Word, Image...And Word

The protean M.T. Vasudevan Nair also shaped cinematic imagination in India. The dialogue between his stories and screenplays here is stimulating.

Word, Image...And Word
Word, Image...And Word
outlookindia.com
2017-08-26T11:25:19+05:30

M.T. Vasudevan Nair is a legen­dary figure in Malayalam literature and cinema. A Jnanpith and Sahitya Akademi award-winning author, nati­onal award-winning film dir­e­ctor, very successful screenplay wri­ter and a reputed literary editor, his has been a vibrant presence as a writer, scenarist and director during the last six decades. A very popular writer and an auteur who is comfortable with, and highly successful in, both serious and the commercial streams of cinema, he was one of the first filmmakers in Mal­ayalam to publish his film scripts.
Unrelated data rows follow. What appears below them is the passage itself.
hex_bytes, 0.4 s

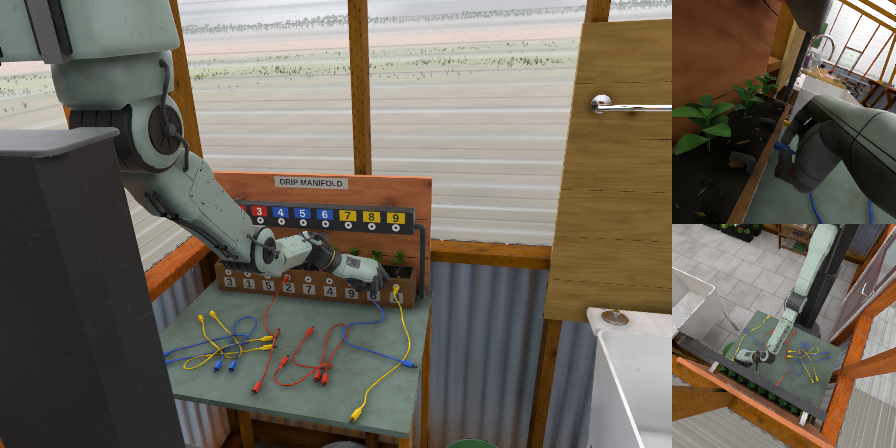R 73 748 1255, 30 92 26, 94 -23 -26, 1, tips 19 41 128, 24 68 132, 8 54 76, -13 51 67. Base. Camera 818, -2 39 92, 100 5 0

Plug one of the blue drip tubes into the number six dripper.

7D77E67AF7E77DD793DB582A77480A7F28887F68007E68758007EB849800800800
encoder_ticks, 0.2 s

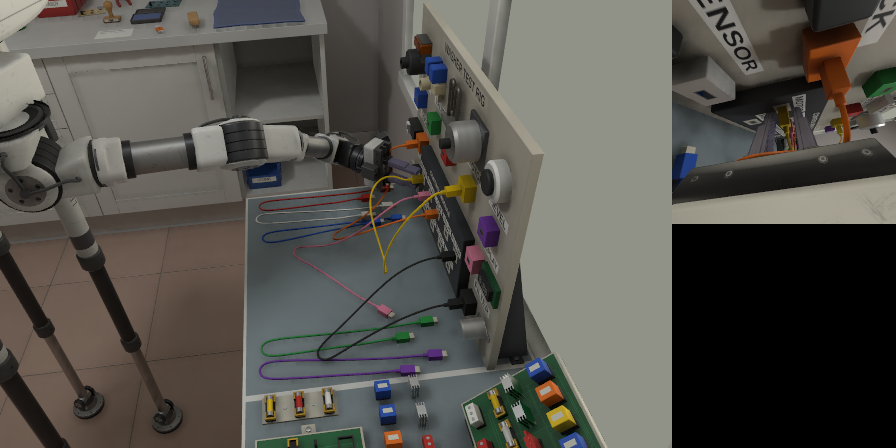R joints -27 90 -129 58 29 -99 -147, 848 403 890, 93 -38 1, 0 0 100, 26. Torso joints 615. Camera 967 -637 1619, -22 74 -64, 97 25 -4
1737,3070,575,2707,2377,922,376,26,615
Rec­ently, his screenplays have been collected and published in Malayalam in six volumes, running into over 6,000 pages. They are avidly read by lovers of literature as well as aspiring filmmakers, who consider them textbooks on screenplay writing.

Though many of MT’s stories have been translated into several languages, the uniqueness of this masterly translation by Gita Krishnankutty is that the film scripts are accompanied by the stories on which they are based. This book provides a rare opportunity to film students and scholars to follow the transformations of a story into a screenplay. In this journey from word to image, many additions and deletions are made to the original storyline. Even the thematic focus and relative imp­ortance of certain cha­racters sometimes change, some characters and events get marginalised or magnified, the very sequence of events and the climax itself go through new twists and turns. For instance, in the story on which Nirma­lyam is based, titled Sacred Sword and Anklets and originally published in 1954, most of the narrative unfolds through the experiences, thoughts and feelings of the central character, and the story ends with the heart-broken Velichapad deciding to sell the sword and the anklets. In the film script, the ending is totally different. The film ends with Velichapad’s final dance that climaxes with him spitting at the image of the goddess. In the film, the immediate pro­vocation to his desperation and anger is his stumbling upon his wife’s secret rendezvous with the moneylender, which shatters him completely.